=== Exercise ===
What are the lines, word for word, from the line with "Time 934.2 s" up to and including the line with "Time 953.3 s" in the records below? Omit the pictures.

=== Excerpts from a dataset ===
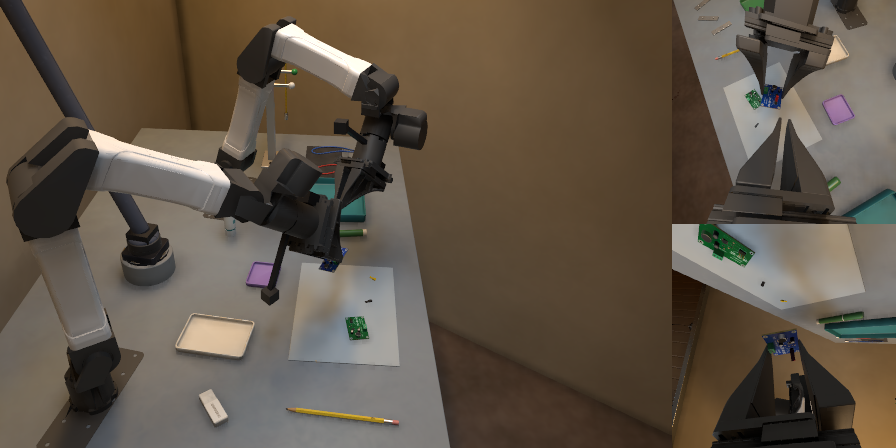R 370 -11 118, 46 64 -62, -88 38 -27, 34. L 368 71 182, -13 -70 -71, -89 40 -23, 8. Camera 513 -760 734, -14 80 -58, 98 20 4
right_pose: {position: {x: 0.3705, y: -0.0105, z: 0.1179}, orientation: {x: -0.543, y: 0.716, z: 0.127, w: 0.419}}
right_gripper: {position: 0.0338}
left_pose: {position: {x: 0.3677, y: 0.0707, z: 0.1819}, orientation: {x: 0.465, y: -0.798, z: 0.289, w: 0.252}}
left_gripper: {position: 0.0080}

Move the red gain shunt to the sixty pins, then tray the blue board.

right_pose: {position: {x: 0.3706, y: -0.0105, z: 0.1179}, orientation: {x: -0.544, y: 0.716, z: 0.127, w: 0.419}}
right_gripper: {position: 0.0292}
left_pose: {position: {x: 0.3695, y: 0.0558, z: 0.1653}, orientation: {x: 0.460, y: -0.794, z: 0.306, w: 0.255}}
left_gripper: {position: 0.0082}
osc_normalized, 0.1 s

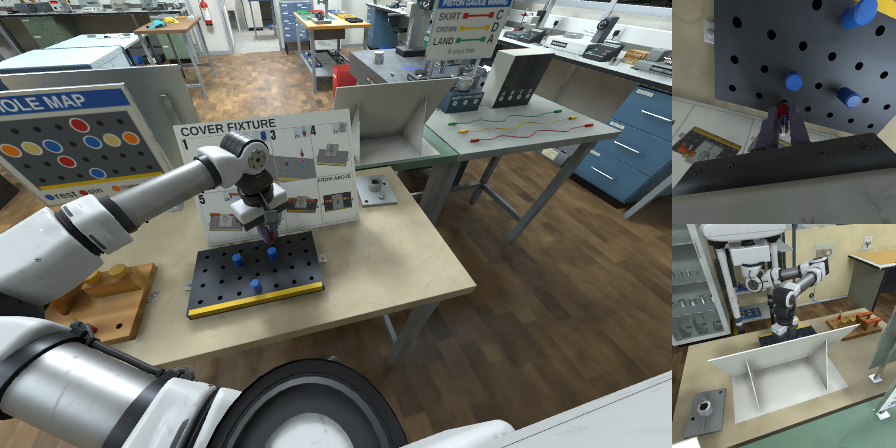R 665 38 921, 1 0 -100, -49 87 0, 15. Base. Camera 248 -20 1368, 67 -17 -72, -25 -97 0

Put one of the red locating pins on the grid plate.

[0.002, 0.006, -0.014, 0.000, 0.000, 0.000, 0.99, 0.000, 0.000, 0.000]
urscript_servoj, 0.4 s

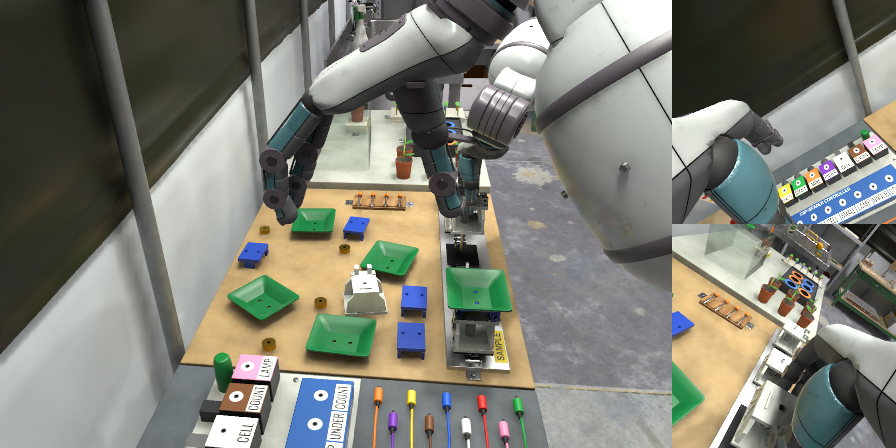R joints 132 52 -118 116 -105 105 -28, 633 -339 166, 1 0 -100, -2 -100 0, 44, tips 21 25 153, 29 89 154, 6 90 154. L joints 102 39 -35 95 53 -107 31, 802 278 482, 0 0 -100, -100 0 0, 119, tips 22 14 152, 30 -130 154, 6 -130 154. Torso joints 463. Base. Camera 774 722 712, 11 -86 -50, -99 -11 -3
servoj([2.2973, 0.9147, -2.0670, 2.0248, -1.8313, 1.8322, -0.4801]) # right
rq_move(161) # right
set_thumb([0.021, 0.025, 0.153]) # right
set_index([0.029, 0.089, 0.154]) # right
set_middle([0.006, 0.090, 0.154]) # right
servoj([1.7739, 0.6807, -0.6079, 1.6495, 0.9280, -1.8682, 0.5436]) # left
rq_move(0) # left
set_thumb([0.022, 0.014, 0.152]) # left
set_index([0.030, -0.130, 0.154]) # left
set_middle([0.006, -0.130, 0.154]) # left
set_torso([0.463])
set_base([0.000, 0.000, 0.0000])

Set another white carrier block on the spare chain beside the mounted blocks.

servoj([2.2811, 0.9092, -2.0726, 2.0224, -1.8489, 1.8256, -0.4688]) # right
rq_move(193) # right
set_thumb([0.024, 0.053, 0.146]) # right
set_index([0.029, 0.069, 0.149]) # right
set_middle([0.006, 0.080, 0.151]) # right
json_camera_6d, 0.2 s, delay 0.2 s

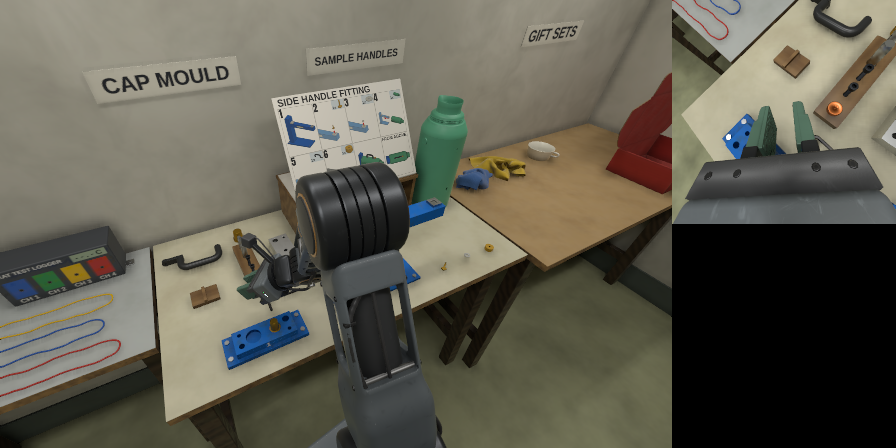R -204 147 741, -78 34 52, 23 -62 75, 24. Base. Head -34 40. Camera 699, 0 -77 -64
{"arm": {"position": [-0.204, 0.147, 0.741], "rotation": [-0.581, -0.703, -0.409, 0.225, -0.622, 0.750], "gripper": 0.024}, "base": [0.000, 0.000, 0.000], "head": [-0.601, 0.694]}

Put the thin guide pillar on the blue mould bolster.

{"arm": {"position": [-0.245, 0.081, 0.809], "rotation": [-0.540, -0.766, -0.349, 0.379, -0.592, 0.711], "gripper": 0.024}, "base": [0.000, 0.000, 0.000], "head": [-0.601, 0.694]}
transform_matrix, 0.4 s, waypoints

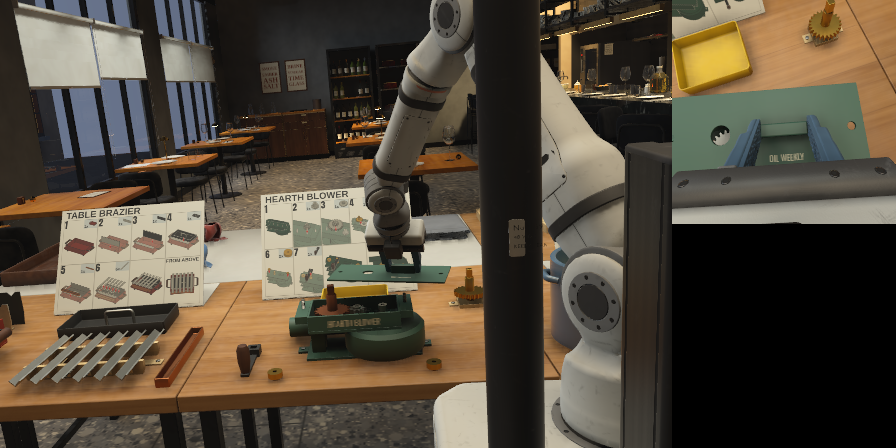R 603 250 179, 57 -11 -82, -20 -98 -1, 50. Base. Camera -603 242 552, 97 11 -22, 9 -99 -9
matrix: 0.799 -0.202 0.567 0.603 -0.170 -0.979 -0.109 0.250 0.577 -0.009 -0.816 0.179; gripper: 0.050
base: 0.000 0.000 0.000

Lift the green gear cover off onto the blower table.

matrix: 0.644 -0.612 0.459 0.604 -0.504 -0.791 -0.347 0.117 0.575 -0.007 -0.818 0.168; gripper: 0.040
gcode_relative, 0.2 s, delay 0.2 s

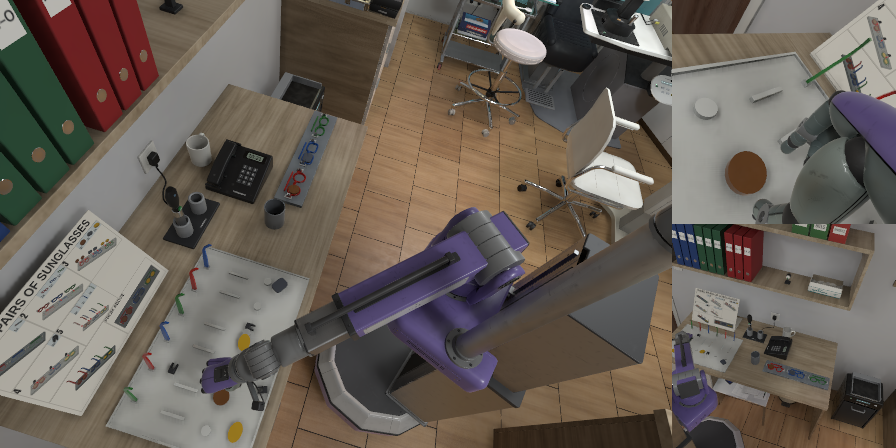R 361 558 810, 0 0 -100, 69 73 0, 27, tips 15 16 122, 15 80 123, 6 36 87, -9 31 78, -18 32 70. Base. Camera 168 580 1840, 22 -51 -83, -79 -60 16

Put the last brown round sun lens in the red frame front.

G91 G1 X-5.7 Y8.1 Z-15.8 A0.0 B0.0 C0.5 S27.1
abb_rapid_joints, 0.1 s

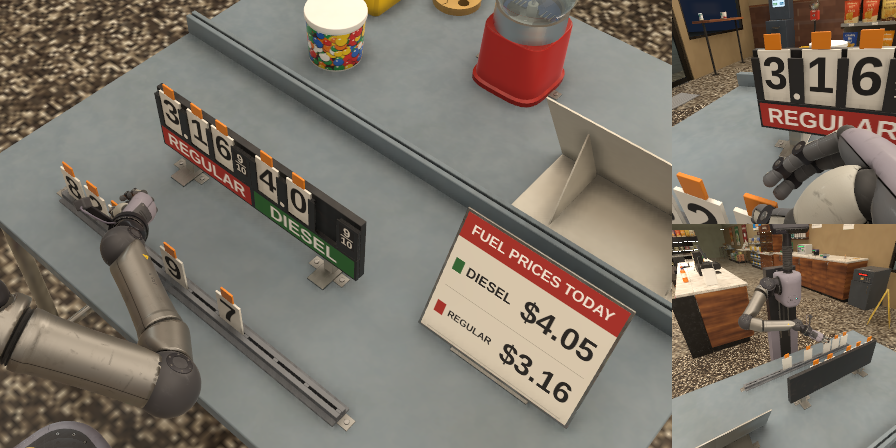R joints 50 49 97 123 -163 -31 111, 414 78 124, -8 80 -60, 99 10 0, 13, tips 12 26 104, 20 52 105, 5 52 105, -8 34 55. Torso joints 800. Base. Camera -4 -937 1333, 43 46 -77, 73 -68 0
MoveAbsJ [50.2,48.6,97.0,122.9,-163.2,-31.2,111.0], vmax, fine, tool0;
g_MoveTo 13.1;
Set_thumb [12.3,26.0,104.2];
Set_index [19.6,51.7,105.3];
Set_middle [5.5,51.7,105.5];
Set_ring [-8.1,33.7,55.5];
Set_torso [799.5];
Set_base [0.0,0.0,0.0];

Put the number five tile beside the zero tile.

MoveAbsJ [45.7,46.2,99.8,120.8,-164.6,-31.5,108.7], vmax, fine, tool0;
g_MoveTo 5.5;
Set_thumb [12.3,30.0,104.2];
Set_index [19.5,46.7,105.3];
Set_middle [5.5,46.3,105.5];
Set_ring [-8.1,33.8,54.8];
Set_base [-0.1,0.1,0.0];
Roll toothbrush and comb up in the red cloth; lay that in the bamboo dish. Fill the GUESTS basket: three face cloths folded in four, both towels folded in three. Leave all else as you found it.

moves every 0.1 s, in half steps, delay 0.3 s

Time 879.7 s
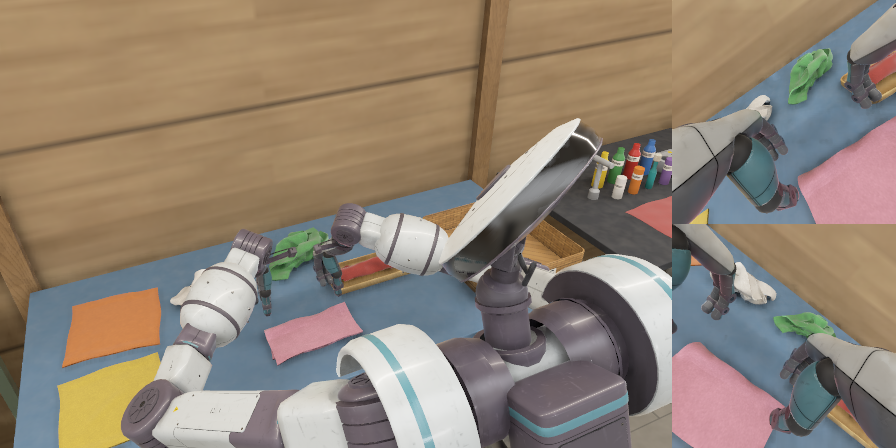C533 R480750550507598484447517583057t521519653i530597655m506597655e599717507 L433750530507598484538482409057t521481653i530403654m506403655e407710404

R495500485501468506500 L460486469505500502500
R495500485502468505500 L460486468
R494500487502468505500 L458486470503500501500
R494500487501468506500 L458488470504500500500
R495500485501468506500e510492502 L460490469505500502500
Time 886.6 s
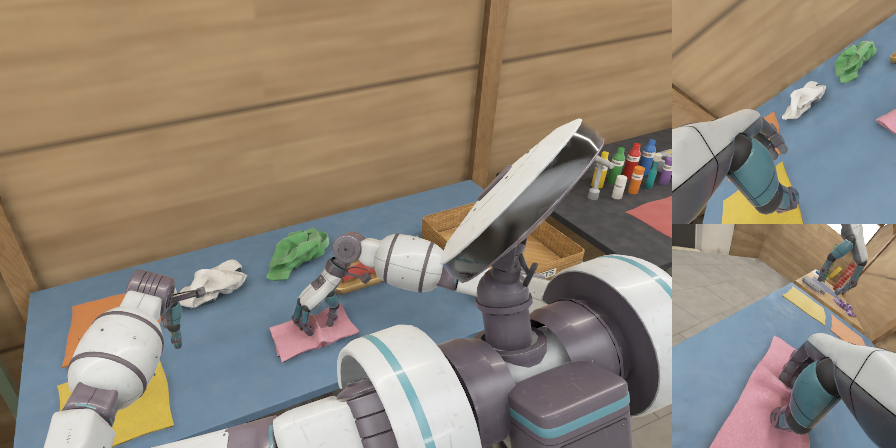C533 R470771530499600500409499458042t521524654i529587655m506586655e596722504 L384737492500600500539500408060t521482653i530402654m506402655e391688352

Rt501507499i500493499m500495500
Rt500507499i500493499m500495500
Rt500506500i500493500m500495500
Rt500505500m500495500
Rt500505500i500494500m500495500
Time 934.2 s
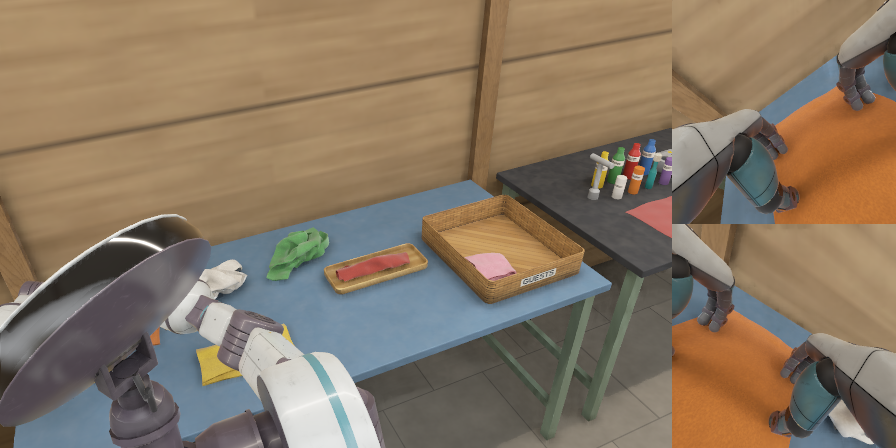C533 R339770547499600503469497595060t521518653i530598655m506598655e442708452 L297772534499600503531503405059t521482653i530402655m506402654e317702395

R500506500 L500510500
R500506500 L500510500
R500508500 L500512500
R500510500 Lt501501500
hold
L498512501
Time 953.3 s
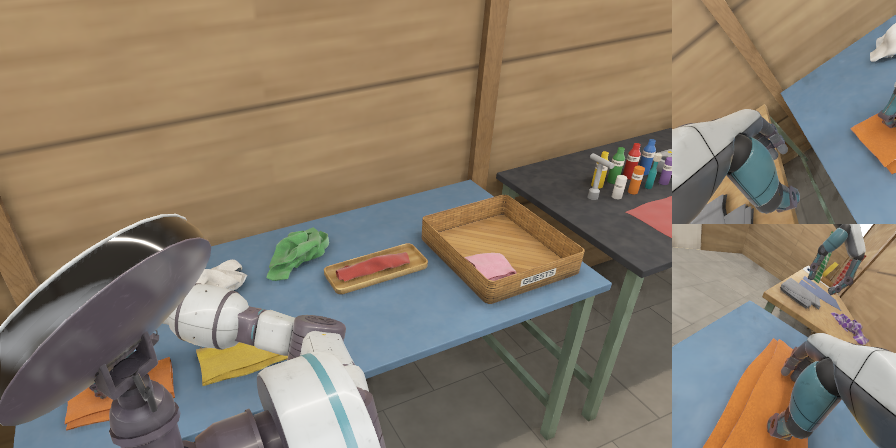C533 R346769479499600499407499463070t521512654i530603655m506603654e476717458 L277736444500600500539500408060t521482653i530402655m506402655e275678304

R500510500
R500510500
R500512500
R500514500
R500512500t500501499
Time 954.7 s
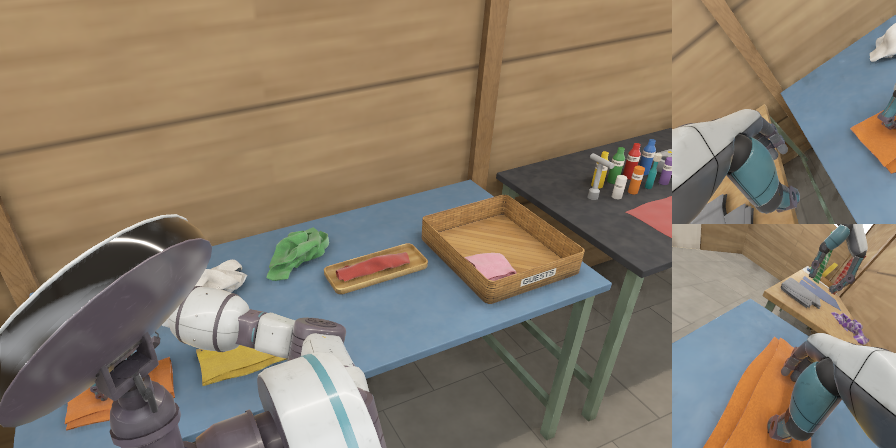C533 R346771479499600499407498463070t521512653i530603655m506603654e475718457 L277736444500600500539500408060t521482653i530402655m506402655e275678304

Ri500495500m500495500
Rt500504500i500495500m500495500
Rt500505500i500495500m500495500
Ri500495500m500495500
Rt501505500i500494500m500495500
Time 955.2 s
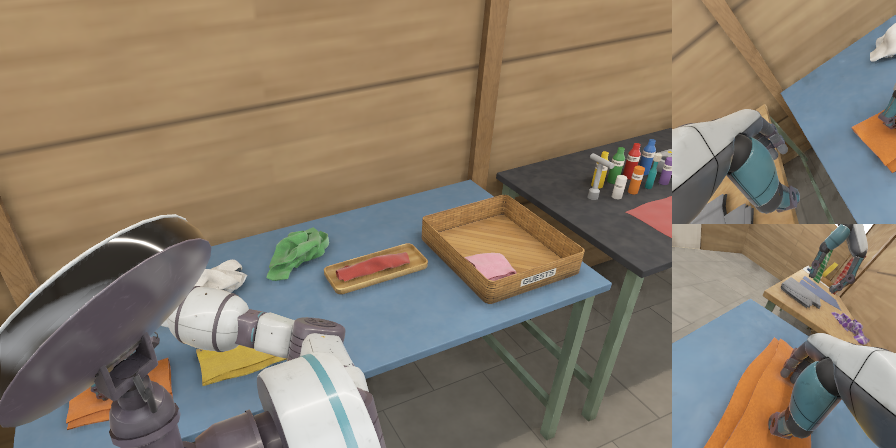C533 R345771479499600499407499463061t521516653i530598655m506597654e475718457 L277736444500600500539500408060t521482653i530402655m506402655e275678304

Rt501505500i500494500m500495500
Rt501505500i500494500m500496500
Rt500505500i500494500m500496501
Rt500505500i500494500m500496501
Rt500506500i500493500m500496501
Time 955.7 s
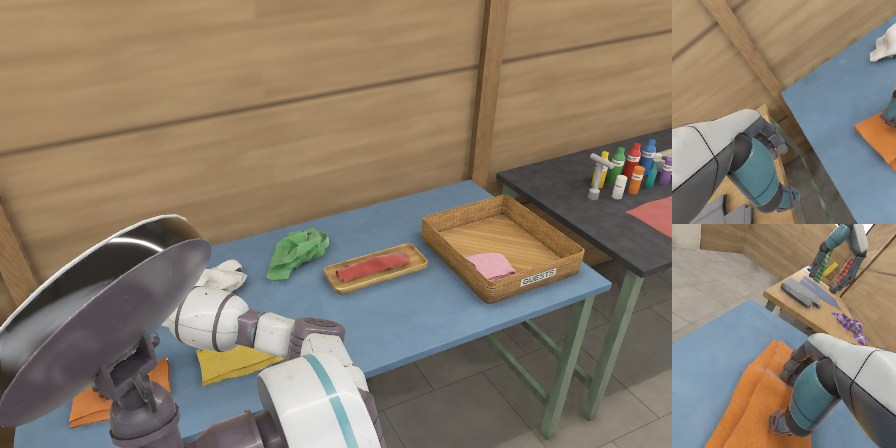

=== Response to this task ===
Time 934.2 s
C533 R339770547499600503469497595060t521518653i530598655m506598655e442708452 L297772534499600503531503405059t521482653i530402655m506402654e317702395

R500506500 L500510500
R500506500 L500510500
R500508500 L500512500
R500510500 Lt501501500
hold
L498512501
Time 953.3 s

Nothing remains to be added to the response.